What little of my script which actually seems to work goes as follows. I've tried more than what's below, but I left out the bits that I know for a fact aren't working.

<?PHP
$file = file_get_contents('http://192.168.0.15:8080/requests/status.xml');
$sxe = new SimpleXMLElement($file);

foreach($sxe->...

echo "Artist: "...

?>

我想我需要使用 foreach 和 echo，但我不知道如何以打印之间的内容 那些信息括号.

I think I need to use foreach and echo, but I can't figure out how to do it in a way that will print what's between those info brackets.

如果我遗漏了任何东西，我很抱歉.我不仅是 PHP 的新手，而且我也是 StackOverflow 的新手.我在其他项目中引用了这个网站，它总是非常有帮助，所以提前感谢您的耐心和帮助！

I'm sorry if I've left anything out.
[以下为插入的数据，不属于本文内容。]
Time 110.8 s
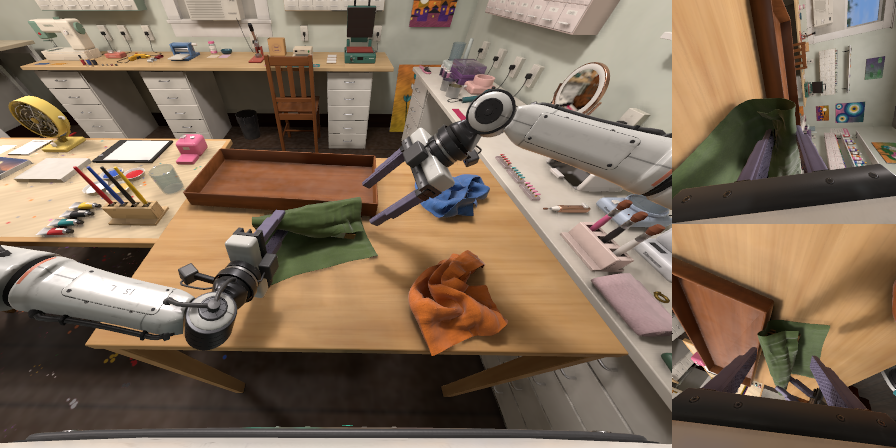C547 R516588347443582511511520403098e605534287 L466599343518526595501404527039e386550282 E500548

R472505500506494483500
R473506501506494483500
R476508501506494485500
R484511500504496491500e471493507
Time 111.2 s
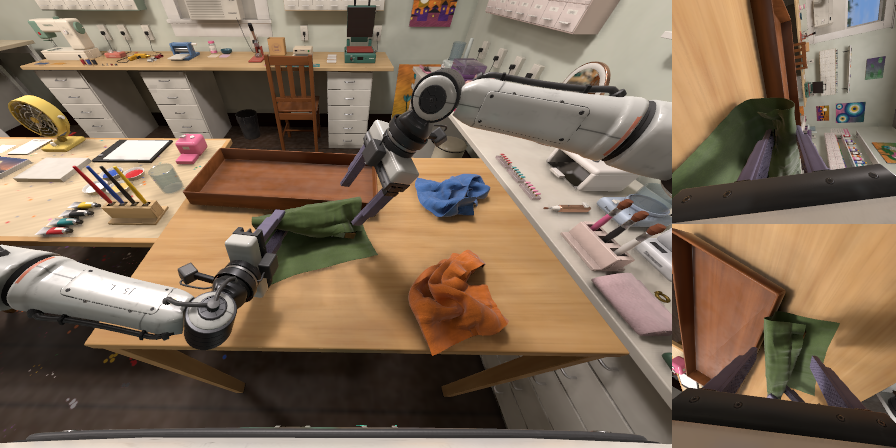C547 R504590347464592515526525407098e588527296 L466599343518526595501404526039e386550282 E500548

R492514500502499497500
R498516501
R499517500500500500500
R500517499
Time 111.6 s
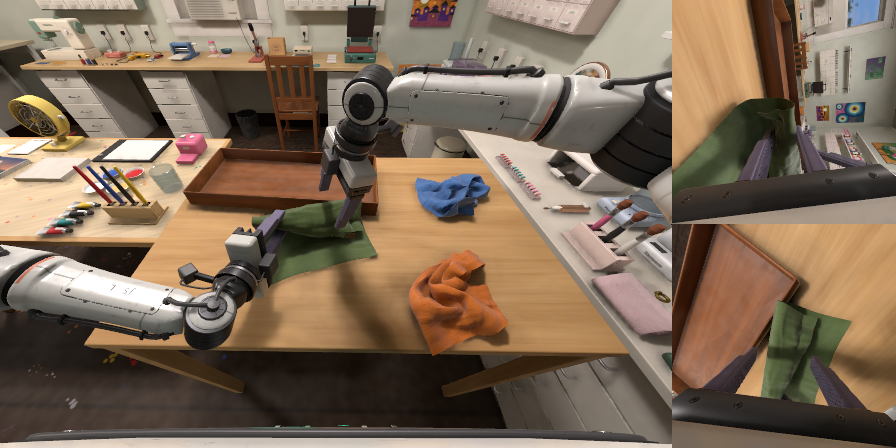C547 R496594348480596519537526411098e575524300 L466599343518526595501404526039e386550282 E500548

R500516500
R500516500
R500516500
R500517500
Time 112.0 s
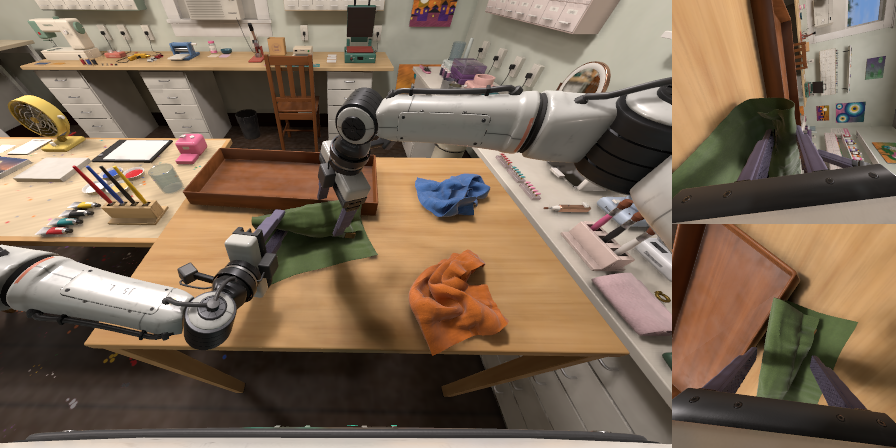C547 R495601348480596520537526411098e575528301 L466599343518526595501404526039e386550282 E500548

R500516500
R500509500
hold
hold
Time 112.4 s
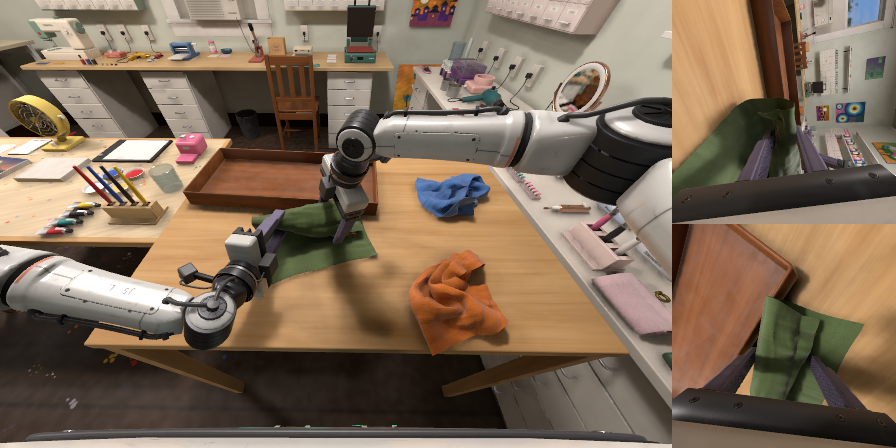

I'm not only new to PHP, but I'm new to StackOverflow too. I've referenced this site in other projects, and it's always been incredibly helpful, so thanks in advance for your patience and help!

////////完成的工作脚本 - 感谢 Stefano 和所有帮助过的人！

////////Finished Working Script - Thanks to Stefano and all who helped!

<?PHP
$file = file_get_contents('http://192.168.0.15:8080/requests/status.xml');
$sxe = new SimpleXMLElement($file);

$artist_xpath = $sxe->xpath('//info[@name="artist"]');
$album_xpath = $sxe->xpath('//info[@name="album"]');
$title_xpath = $sxe->xpath('//info[@name="title"]');


$artist = (string) $artist_xpath[0];
$album = (string) $album_xpath[0];
$title = (string) $title_xpath[0];


echo "<B>Artist: </B>".$artist."</br>";
echo "<B>Title: </B>".$title."</br>";
echo "<B>Album: </B>".$album."</br>";
?>

推荐答案

代替使用 for 循环，您可以获得与 XPath:

Instead of using a for loop, you can obtain the same result with XPath:

// Extraction splitted across two lines for clarity
$artist_xpath = $sxe->xpath('//info[@name="artist"]');
$artist = (string) $artist_xpath[0];
echo $artist;

您必须调整 xpath 表达式(即适当更改 @name=...)，但您明白了.还要注意 [0] 是必要的，因为 xpath 将返回一个匹配数组(你只需要第一个)和演员 (string) 用于提取节点中包含的文本.

You will have to adjust the xpath expression (i.e. change @name=... appropriately), but you get the idea. Also notice that [0] is necessary because xpath will return an array of matches (and you only need the first) and the cast (string) is used to extract text contained in the node.

此外，由于 <info name="album"> 标签中出现文字 &，您的 XML 无效，将被解析器拒绝.

Besides, your XML is invalid and will be rejected by the parser because of the literal & appearing in the <info name="album"> tag.

这篇关于用于回显 VLC 的 PHP 脚本现在播放 XML 属性的文章就介绍到这了，希望我们推荐的答案对大家有所帮助，也希望大家多多支持IT屋！